A Practical Exploration of Biotic Interaction Data Management and Information Retrieval through TPT and GloBI (video)
There are also detailed step-by-step instructions from the Species Interaction Data Workshop on how to extract information from GloBI.
- Getting Interaction Data
- Working with the Whole Dataset
- Exploring Ixodes (tick) Records By Pointing and Clicking
- Data Sources: Interaction Data Record Review
- Data Sources: Taxonomic Name Review
Top of Page
Pre-compiled Datasets
Did you know, GloBI has a number of datasets and files pre-compiled and ready to download?!
Just go to the GloBI Sources page, find a collection or group’s dataset you are interested in, and click the “review” button on the left with the green checkmark. Then copy the file you want and paste it into your web browser address box.

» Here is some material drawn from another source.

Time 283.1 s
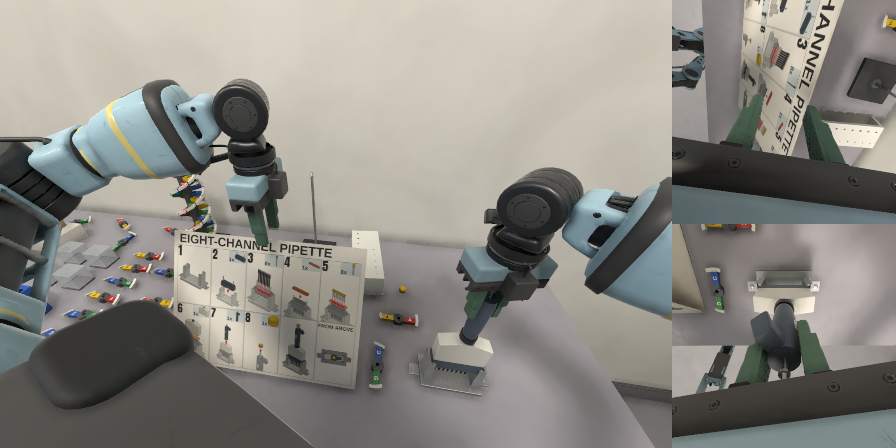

It will automatically start to download the file 😃
Here are some multiple collection precompiled datasets you may find useful:
Terrestrial Parasite Tracker (TPT) data
Terrestrial Parasite Tracker is a NSF-funded project that aims to digitize natural history collection records related to parasites and their vertebrate hosts.
- List of all data files available
- .tsv file of some interactions from TPT data
- .tsv file of ALL interactions from TPT
Note: this is LARGE file so it will need to be unzipped/compressed. See below for ways to download un-zipped/compressed file… - .tsv file of interactions for each collection in TPT
- List of collections in the TPT group on GloBI
SCAN data
Symbiota Collections of Arthropods Network (SCAN) (https://scan-bugs.org) is “A Data Portal Built to Visualize, Manipulate, and Export Species Occurrences.”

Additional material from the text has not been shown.